The purpose of this study was to investigate the existing theories related to overtraining syndrome and to examine the mechanism of overtraining syndrome from the viewpoint of brain science by examining domestic and foreign literature related to the relationship between overtraining syndrome and brain neurotransmitter. The aim of this paper is to provide basic data that can improve the understanding of the mechanism of overtraining syndrome and the role of neurotransmitters and neuromodulators. The results of this study and a number of hypotheses about the overtraining syndrome were proposed, each with strengths and weaknesses. Similar symptoms that occur when the concentration of serotonin in the neurotransmitter increases are related to signs and symptoms of overtraining syndrome.

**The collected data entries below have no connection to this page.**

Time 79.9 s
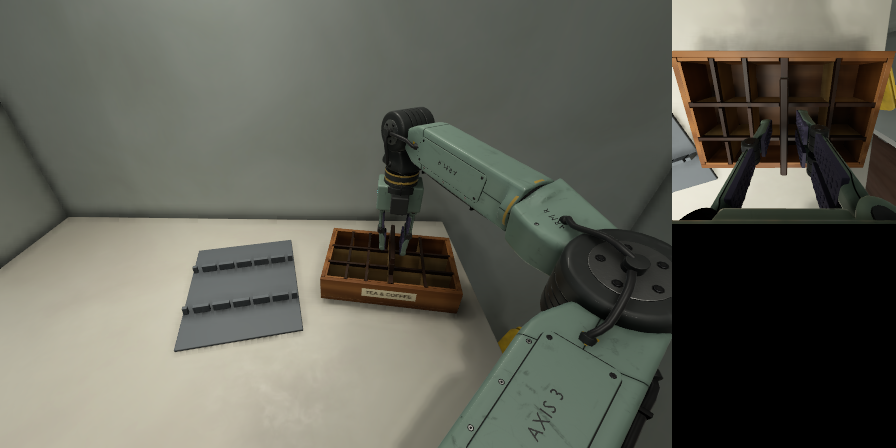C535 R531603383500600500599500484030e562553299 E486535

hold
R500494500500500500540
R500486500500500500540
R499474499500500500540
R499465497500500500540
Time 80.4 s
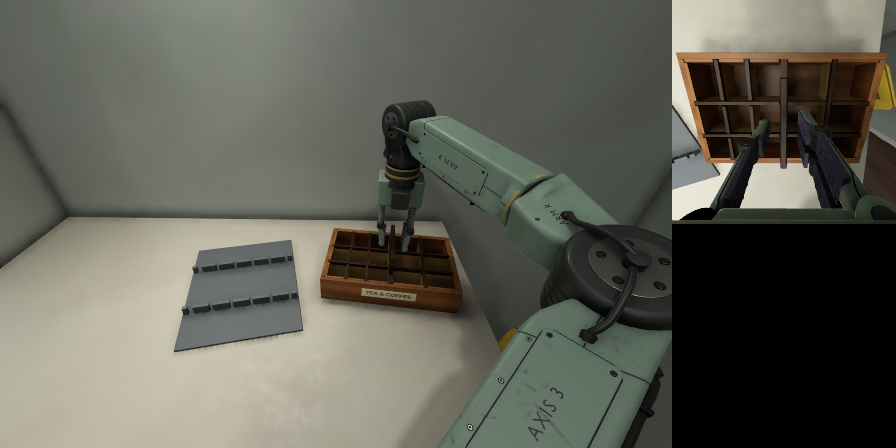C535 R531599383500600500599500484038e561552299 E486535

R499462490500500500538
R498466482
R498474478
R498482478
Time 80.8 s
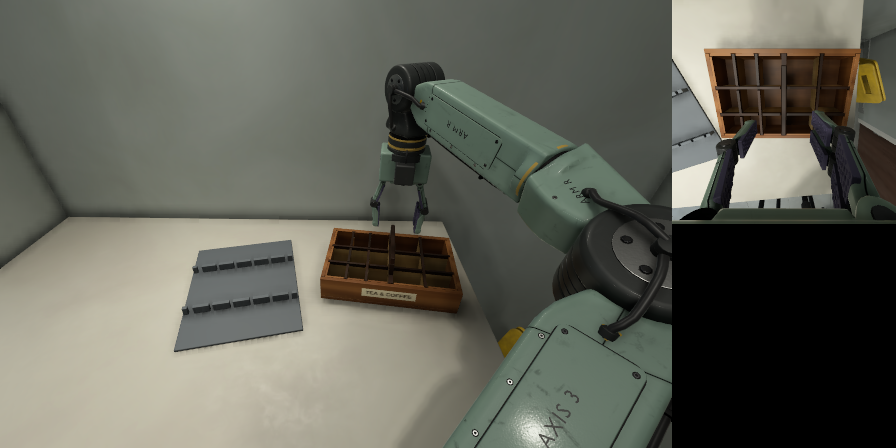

However, it has not been validated to date because it can not distinguish the mechanism of the mediator between the central nervous system and the peripheral nerves. This study suggests that the mechanism of overtraining syndrome will provide important basic information to understand the complex causes of overtraining syndrome through the interaction of existing theory and brain neurotransmitter. Although there has been a lack of studies on the mechanism of overtraining syndrome and brain neurotransmitters so far, we hope that this study will provide an opportunity for more and more people to broaden their understanding of overtraining syndromes.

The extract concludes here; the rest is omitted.